Tkadlec J., V. Capek, M. Brajerova, E. Smelikova, O. Melter, T. Bergerova, S. Polivkova, M. Balejova, M. Hanslianova, D. Fackova, K. Neradova, R. Tejkalova, I. Vagnerova, N. Bartonikova, E. Chmelarova, P. Drevinek, M. Krutova. Journal of Antimicrobial Chemotherapy. 2021 Jan 1;76(1):55-64. doi: 10.1093/jac/dkaa404. IF: 5.44
Mgr. Jan Tkadlec, Ph.D.
Objectives: To gain data on the current molecular epidemiology and resistance of MRSA in the Czech Republic.
Methods: Between September 2017 and January 2018, a total of 441 single-patient MRSA isolates were collected from 11 Czech hospitals and analysed by spa typing, SCCmec typing, antibiotic susceptibility testing, detection of the PVL toxin and the arcA gene.

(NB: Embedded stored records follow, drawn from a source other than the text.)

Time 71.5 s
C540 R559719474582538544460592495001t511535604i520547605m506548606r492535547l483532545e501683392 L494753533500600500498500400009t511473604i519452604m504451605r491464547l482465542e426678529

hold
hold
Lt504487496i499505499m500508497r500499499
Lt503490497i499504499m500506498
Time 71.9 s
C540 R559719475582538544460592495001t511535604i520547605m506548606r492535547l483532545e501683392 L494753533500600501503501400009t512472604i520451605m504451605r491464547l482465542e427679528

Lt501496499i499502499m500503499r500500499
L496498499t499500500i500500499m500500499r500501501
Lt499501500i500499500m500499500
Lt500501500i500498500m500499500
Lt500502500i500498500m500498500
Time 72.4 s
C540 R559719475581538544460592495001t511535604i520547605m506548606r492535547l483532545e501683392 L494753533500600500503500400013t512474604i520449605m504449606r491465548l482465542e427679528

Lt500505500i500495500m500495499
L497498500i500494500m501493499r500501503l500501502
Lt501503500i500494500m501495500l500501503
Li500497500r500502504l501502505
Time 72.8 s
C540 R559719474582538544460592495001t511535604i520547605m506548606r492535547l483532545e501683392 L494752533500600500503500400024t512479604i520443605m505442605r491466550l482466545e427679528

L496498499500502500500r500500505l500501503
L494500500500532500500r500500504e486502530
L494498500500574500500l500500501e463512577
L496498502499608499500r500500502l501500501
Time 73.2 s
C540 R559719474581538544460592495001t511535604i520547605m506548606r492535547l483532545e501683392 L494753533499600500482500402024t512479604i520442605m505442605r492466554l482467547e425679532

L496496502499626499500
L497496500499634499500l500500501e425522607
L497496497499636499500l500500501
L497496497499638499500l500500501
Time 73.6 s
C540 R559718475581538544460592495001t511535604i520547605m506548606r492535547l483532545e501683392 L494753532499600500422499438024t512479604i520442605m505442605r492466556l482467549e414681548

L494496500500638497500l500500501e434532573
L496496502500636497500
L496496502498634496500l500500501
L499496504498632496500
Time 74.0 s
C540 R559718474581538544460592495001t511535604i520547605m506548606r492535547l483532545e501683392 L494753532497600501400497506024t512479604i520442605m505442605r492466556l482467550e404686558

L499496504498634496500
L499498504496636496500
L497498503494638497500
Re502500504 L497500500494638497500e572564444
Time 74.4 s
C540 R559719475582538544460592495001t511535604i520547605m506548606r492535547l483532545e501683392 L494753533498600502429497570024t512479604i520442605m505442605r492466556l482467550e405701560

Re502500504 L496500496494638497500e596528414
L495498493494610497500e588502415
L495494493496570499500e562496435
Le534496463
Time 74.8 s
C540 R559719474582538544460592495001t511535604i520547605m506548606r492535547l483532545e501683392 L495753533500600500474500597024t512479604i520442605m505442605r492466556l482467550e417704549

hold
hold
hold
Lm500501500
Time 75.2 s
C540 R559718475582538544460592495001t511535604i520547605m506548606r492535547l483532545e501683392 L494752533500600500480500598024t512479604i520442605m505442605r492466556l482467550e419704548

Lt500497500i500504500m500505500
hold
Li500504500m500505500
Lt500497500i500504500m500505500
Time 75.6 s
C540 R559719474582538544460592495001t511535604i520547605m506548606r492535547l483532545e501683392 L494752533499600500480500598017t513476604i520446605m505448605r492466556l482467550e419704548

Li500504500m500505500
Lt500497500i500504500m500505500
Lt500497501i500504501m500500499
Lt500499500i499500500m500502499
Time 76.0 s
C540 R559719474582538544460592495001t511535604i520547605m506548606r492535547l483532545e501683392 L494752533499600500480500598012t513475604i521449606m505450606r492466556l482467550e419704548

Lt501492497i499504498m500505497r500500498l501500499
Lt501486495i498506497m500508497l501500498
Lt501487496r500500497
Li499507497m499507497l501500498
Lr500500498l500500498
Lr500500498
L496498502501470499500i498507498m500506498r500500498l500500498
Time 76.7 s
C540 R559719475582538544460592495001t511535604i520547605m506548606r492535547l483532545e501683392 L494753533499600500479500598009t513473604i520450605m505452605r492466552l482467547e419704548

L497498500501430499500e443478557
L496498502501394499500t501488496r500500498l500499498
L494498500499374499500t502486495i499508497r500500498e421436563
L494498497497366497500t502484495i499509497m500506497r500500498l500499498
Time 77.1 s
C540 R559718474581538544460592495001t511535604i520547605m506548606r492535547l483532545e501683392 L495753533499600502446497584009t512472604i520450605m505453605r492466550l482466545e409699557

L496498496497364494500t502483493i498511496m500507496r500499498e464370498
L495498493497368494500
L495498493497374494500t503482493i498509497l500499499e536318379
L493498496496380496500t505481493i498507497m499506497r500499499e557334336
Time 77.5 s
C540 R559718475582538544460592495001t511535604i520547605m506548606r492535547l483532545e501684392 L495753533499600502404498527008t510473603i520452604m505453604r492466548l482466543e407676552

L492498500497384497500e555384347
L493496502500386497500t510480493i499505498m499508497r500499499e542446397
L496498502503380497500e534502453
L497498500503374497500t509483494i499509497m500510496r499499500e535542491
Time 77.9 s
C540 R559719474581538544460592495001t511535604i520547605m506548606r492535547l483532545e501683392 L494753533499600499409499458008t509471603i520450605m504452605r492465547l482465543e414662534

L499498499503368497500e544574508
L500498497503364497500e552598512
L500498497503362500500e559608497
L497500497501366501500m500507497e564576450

Results: Of all MRSA isolates, 81.41% (n = 359) belonged to the CC5-MRSA clone represented by the spa types t003 (n = 136), t586 (n = 92), t014 (n = 81), t002 (n = 20) and other spa types (n = 30); a majority of the CC5 isolates (n = 348, 96.94%) carried SCCmec type II. The occurrence of CC5-MRSA was more likely in older inpatients and associated with a healthcare origin (P < 0.001). The CC5-MRSA isolates were resistant to more antimicrobial drugs compared with the other MRSAs (P < 0.001). Interestingly, t586 was detected in blood samples more often than the other spa types and, contrary to other spa types belonging to CC5-MRSA, t586 was not associated with patients of advanced age. Other frequently found lineages were CC8 (n = 17), CC398 (n = 11) and CC59 (n = 10). The presence of the PVL was detected in 8.62% (n = 38) of the MRSA isolates.
Conclusions: The healthcare-associated CC5-MRSA-II lineage (t003, t586, t014) was found to be predominant in the Czech Republic. t586 is a newly emerging spa type in the Czech Republic, yet reported rarely in other countries. Our observations stress the need for MRSA surveillance in the Czech Republic in order to monitor changes in MRSA epidemiology.